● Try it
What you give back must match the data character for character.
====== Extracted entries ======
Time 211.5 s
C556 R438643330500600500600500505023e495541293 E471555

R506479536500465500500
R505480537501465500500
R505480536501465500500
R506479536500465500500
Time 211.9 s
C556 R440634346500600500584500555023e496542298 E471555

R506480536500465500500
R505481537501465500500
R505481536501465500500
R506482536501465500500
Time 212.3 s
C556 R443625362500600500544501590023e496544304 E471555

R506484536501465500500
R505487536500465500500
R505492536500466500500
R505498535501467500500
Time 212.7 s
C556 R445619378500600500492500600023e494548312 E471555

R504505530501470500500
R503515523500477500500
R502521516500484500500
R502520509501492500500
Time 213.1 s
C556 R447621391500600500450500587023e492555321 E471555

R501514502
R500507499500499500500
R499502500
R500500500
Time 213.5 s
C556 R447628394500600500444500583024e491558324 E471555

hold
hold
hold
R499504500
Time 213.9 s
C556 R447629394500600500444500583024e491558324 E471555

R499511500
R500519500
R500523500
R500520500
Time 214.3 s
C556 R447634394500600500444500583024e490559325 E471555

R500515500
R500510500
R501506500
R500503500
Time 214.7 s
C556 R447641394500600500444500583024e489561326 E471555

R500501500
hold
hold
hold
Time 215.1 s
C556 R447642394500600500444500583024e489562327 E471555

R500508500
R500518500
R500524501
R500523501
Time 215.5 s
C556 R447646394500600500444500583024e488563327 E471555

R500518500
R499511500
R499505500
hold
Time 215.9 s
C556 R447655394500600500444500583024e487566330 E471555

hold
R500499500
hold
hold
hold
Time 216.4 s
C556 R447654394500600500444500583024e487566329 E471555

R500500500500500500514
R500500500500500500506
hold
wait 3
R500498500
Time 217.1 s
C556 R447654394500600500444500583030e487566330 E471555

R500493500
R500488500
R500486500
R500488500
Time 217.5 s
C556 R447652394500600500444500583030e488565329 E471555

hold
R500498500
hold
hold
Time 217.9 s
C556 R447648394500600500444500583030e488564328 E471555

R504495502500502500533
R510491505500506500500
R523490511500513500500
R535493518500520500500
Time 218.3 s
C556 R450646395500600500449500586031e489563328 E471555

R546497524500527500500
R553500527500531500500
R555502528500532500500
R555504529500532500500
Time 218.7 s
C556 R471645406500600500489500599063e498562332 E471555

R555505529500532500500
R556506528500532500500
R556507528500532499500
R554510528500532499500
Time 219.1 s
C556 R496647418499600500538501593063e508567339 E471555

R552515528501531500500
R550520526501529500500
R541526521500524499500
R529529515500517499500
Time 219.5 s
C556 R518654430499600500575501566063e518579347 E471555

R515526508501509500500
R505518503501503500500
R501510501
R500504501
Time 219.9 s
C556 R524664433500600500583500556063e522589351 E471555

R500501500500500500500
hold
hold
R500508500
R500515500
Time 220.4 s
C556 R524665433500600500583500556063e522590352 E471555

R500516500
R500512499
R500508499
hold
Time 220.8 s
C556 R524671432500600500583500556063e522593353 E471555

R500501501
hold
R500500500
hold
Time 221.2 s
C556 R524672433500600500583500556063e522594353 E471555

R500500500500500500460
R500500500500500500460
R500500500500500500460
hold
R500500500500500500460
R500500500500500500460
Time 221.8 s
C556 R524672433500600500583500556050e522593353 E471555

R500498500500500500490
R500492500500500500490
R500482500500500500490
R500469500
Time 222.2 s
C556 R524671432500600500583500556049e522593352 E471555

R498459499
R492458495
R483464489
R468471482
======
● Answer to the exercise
Time 211.5 s
C556 R438643330500600500600500505023e495541293 E471555

R506479536500465500500
R505480537501465500500
R505480536501465500500
R506479536500465500500
Time 211.9 s
C556 R440634346500600500584500555023e496542298 E471555

R506480536500465500500
R505481537501465500500
R505481536501465500500
R506482536501465500500
Time 212.3 s
C556 R443625362500600500544501590023e496544304 E471555

R506484536501465500500
R505487536500465500500
R505492536500466500500
R505498535501467500500
Time 212.7 s
C556 R445619378500600500492500600023e494548312 E471555

R504505530501470500500
R503515523500477500500
R502521516500484500500
R502520509501492500500
Time 213.1 s
C556 R447621391500600500450500587023e492555321 E471555

R501514502
R500507499500499500500
R499502500
R500500500
Time 213.5 s
C556 R447628394500600500444500583024e491558324 E471555

hold
hold
hold
R499504500
Time 213.9 s
C556 R447629394500600500444500583024e491558324 E471555

R499511500
R500519500
R500523500
R500520500
Time 214.3 s
C556 R447634394500600500444500583024e490559325 E471555

R500515500
R500510500
R501506500
R500503500
Time 214.7 s
C556 R447641394500600500444500583024e489561326 E471555

R500501500
hold
hold
hold
Time 215.1 s
C556 R447642394500600500444500583024e489562327 E471555

R500508500
R500518500
R500524501
R500523501
Time 215.5 s
C556 R447646394500600500444500583024e488563327 E471555

R500518500
R499511500
R499505500
hold
Time 215.9 s
C556 R447655394500600500444500583024e487566330 E471555

hold
R500499500
hold
hold
hold
Time 216.4 s
C556 R447654394500600500444500583024e487566329 E471555

R500500500500500500514
R500500500500500500506
hold
wait 3
R500498500
Time 217.1 s
C556 R447654394500600500444500583030e487566330 E471555

R500493500
R500488500
R500486500
R500488500
Time 217.5 s
C556 R447652394500600500444500583030e488565329 E471555

hold
R500498500
hold
hold
Time 217.9 s
C556 R447648394500600500444500583030e488564328 E471555

R504495502500502500533
R510491505500506500500
R523490511500513500500
R535493518500520500500
Time 218.3 s
C556 R450646395500600500449500586031e489563328 E471555

R546497524500527500500
R553500527500531500500
R555502528500532500500
R555504529500532500500
Time 218.7 s
C556 R471645406500600500489500599063e498562332 E471555

R555505529500532500500
R556506528500532500500
R556507528500532499500
R554510528500532499500
Time 219.1 s
C556 R496647418499600500538501593063e508567339 E471555

R552515528501531500500
R550520526501529500500
R541526521500524499500
R529529515500517499500
Time 219.5 s
C556 R518654430499600500575501566063e518579347 E471555

R515526508501509500500
R505518503501503500500
R501510501
R500504501
Time 219.9 s
C556 R524664433500600500583500556063e522589351 E471555

R500501500500500500500
hold
hold
R500508500
R500515500
Time 220.4 s
C556 R524665433500600500583500556063e522590352 E471555

R500516500
R500512499
R500508499
hold
Time 220.8 s
C556 R524671432500600500583500556063e522593353 E471555

R500501501
hold
R500500500
hold
Time 221.2 s
C556 R524672433500600500583500556063e522594353 E471555

R500500500500500500460
R500500500500500500460
R500500500500500500460
hold
R500500500500500500460
R500500500500500500460
Time 221.8 s
C556 R524672433500600500583500556050e522593353 E471555

R500498500500500500490
R500492500500500500490
R500482500500500500490
R500469500
Time 222.2 s
C556 R524671432500600500583500556049e522593352 E471555

R498459499
R492458495
R483464489
R468471482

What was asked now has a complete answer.